3.1.2. Contaminated soils
Limited studies are available on biochar applications to remediate the soils contaminated with organic pollutants as compared to water remediation (Table 3). Jones et al. (2011) evaluated the long-term biochar effect on soil contaminated with simazine. Strong simazine sorption into the micropores of biochar suppresses biodegradation and leaching of simazine into groundwater (Jones et al., 2011). A high application rate (25 t ha−1) and small particle size (<2 mm) of biochar were most effective for simazine adsorption. Yang et al. (2010) and Yu et al. (2009) reported the similar findings in which the biochars produced from woodchips and cotton straw pyrolyzed at 850 °C resulted in a remarkable decrease in the dissipation of chlorpyrifos, carbofuran, and fipronil from soil due to their high sorption, which consequently reduced their bioavailability. Those authors also reported a pronounced decrease in the uptake of these pesticides by the plants grown in contaminated soils. Comparatively less efficiency was reported by the biochar produced at <450 °C. Low pesticide adsorption in soils may be attributed to the potential association of biochar with dissolved organic matter from soil, which could coat biochar particles, reducing the accessibility of pesticides to the sorption sites (Zhang et al., 2010). Sorption of atrazine onto the organic C content of biochar produced from dairy manure at 450 °C shows that the higher dissolved organic C content in soil may reduce atrazine sorption by blocking the biochar pores (Cao et al., 2011).

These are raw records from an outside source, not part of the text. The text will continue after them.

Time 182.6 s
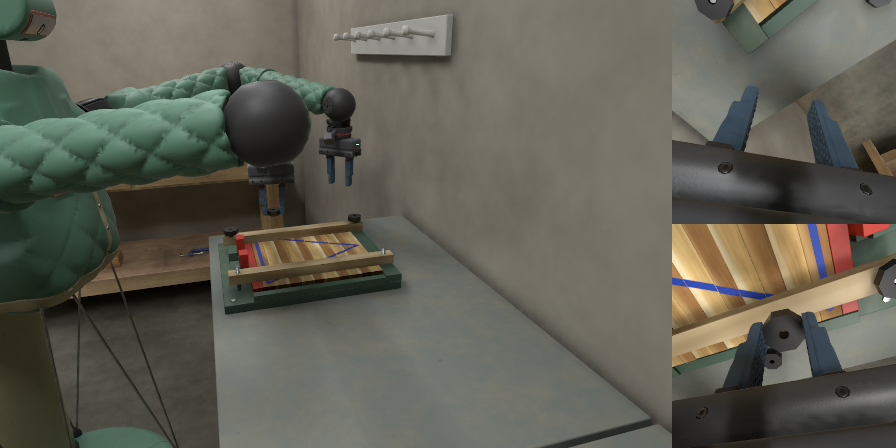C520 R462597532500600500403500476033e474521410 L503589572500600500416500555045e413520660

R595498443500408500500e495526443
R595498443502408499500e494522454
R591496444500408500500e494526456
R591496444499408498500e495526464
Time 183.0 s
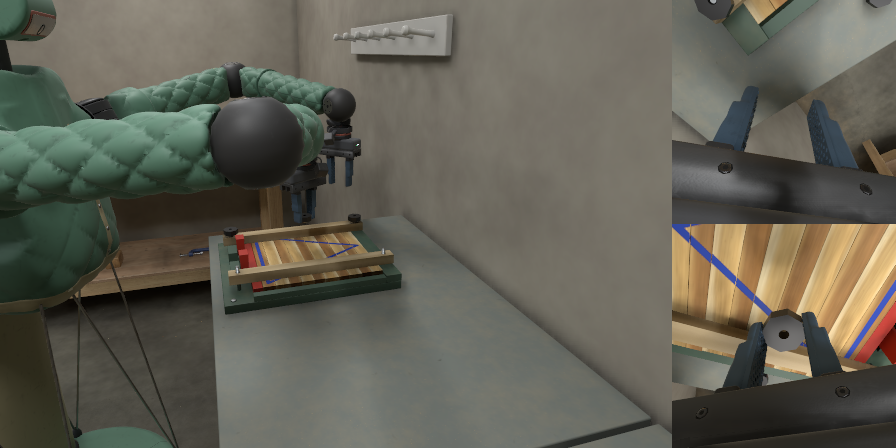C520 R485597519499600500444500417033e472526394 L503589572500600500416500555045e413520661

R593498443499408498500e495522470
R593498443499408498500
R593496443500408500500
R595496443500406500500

Overall, the biochars produced at higher temperatures exhibit higher sorption efficiency for organic contaminant remediation in soil and water. This is probably due to the high surface area and microporosity of biochars. Additional sorption mechanisms include electrostatic attractions between charged surfaces of biochars and ionic organic compounds. However, the partitioning and subsequent diffusion into the non-carbonized and carbonized fractions of biochar could be an effective sorption mechanism for non-ionic compounds. Therefore, the biochars should be produced under well-defined pyrolysis conditions. The biochar properties should also be carefully examined before the applications for the remediation of specific organic contaminants in soil or water.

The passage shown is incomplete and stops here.